You could try to create an instance of this model and load the state_dict.

Hi, thank you for answering me. But, your way does not work. It looks like once it is using learn.module, it will fail to correctly predict the true value, even though the original fastai model has high accuracy.

[https://drive.google.com/drive/u/0/folders/1vGgwkDCDMb5L8z6SgE1LDor6PhBeGmuW](http://pre-trained model)
data_set

In [304]:
print(np.argmax((model_pkl(intput.cuda() )).cpu().detach().numpy()   ))
print(((model_pkl(intput.cuda() )).cpu().detach().numpy()   ))
0
[[ 2.419829 -0.988511 -0.085516 -0.889875]]
In [0]:
learn_pth = learn.load('/content/drive/My Drive/fastai-v3/data/Trained Happy Sugar Life/stage-2').model;
learn_pth.eval()
In [303]:
print(np.argmax((learn_pth(intput.cuda() )).cpu().detach().numpy()   ))
print(((learn_pth(intput.cuda() )).cpu().detach().numpy()   ))
0
[[ 2.419829 -0.988511 -0.085516 -0.889875]]
In [301]:
pred_class,pred_idx,outputs = learn_pkl.predict(img_it)
print(pred_class)
print(pred_idx)
print(outputs)
shouko
tensor(3)
tensor([2.0889e-05, 3.8629e-11, 2.9075e-07, 9.9998e-01])
In [305]:
pred_class,pred_idx,outputs = learn.predict(img_it)
print(pred_class)
print(pred_idx)
print(outputs)
shouko
tensor(3)
tensor([2.0889e-05, 3.8629e-11, 2.9075e-07, 9.9998e-01])

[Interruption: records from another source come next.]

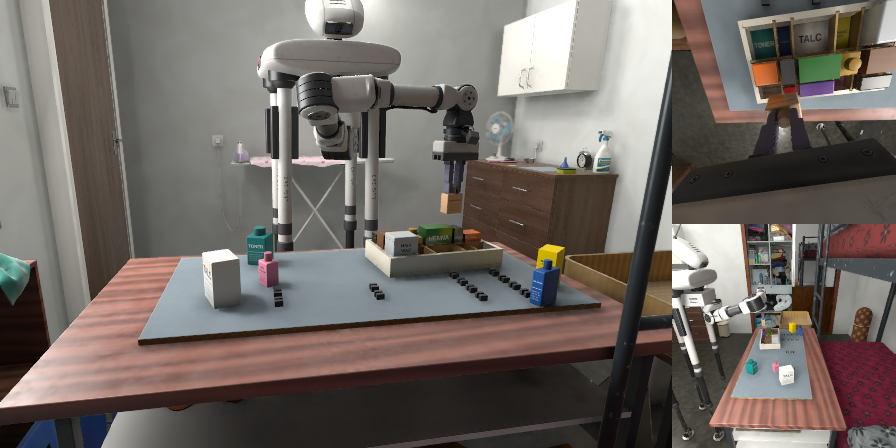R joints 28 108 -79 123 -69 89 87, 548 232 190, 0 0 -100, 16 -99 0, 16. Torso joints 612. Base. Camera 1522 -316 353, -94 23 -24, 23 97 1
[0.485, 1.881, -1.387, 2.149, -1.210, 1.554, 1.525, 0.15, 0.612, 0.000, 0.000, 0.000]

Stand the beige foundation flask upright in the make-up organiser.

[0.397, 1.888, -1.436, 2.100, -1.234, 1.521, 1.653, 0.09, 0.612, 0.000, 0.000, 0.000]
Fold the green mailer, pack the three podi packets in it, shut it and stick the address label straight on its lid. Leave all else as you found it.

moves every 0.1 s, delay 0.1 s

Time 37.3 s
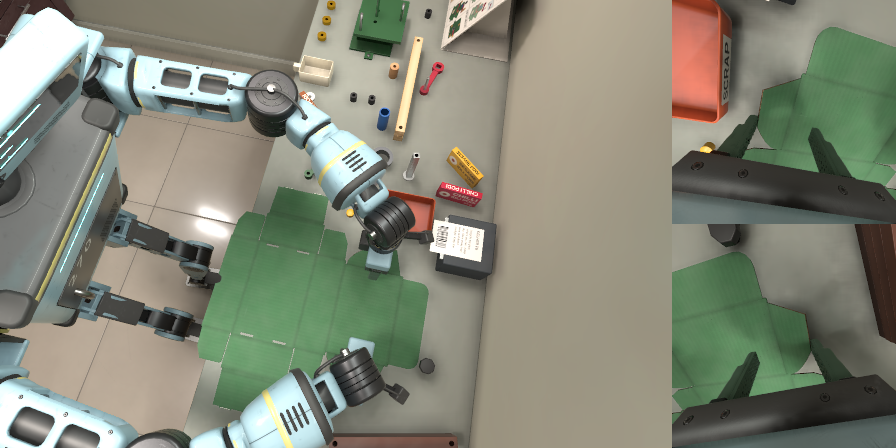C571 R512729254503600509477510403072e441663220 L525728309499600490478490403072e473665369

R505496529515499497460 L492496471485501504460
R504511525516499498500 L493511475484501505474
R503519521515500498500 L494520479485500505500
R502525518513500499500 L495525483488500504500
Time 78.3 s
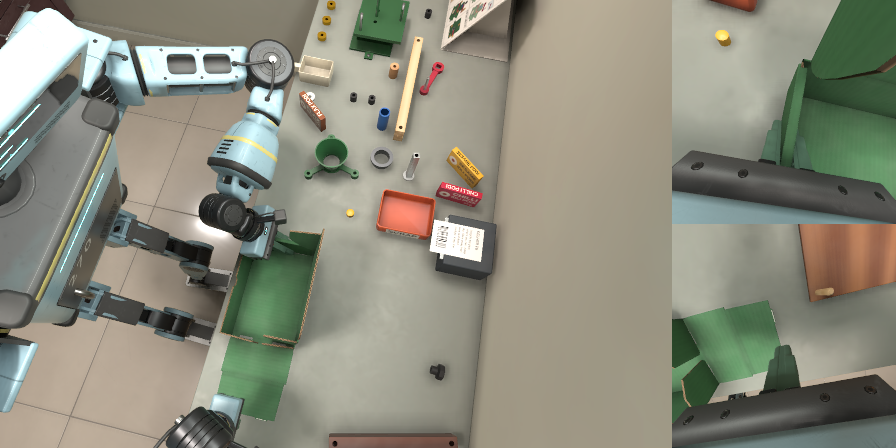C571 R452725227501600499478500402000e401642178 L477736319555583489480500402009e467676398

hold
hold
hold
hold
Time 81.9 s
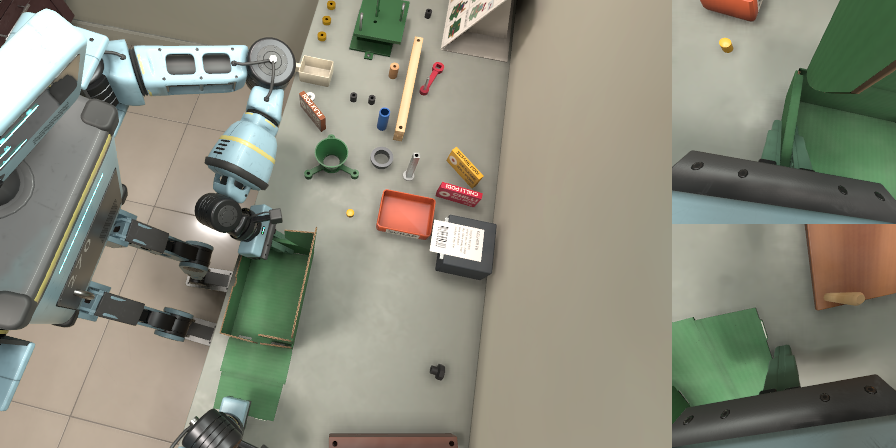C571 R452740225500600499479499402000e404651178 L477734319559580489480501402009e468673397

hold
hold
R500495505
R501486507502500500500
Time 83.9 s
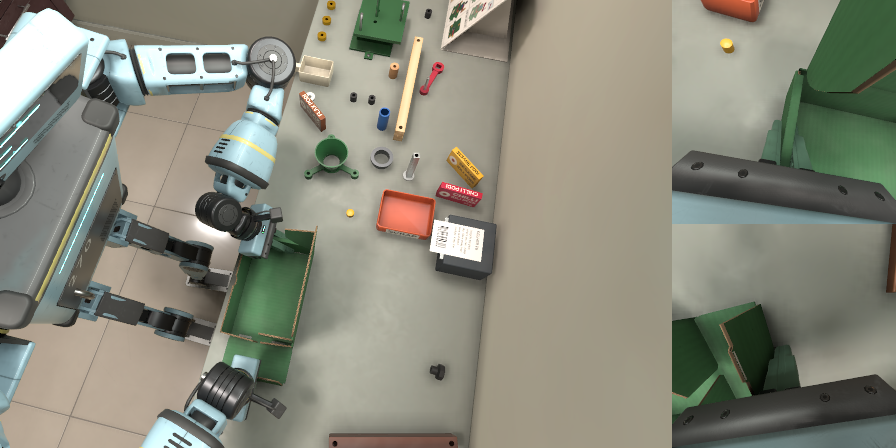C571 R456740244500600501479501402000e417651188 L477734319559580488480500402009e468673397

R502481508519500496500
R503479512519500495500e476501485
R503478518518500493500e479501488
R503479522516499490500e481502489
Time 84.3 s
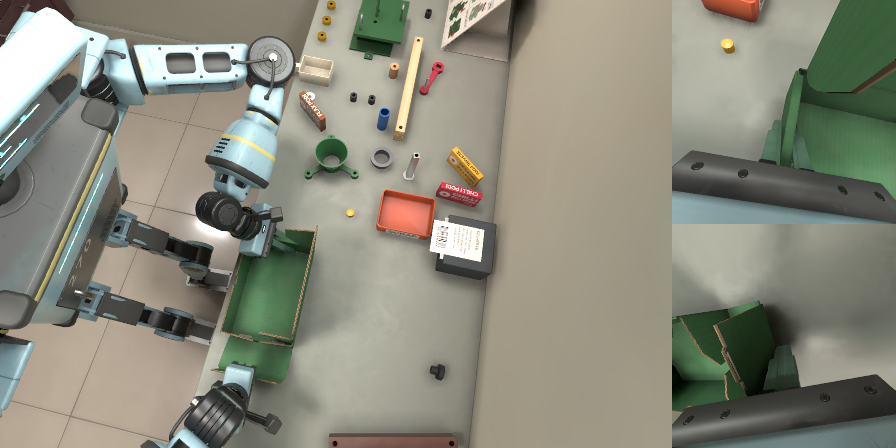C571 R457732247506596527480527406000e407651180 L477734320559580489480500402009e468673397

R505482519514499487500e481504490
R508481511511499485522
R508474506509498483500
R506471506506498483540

The last two tests are testing loading pth and pkl and their output value. Their output value are same, but they are so different when they are using the model instance attribute. As a result, they made an wrong prediction(correct index is 3). I don’t know. The Resnet that fastai using is totally same as the Pytorch offical’s.

Link to notebook

I would recommend to check, what learn.predict is doing and try to match the behavior in your “manual approach” . I.e. is it normalizing the inputs or processing in some other way?

Also, did you compare the parameters and made sure they are equal after loading the model?

Thank You for replying. I don’t think the parameters arechanged after the learner loaded the pth file because its accuarcy is high after loaded the pth file.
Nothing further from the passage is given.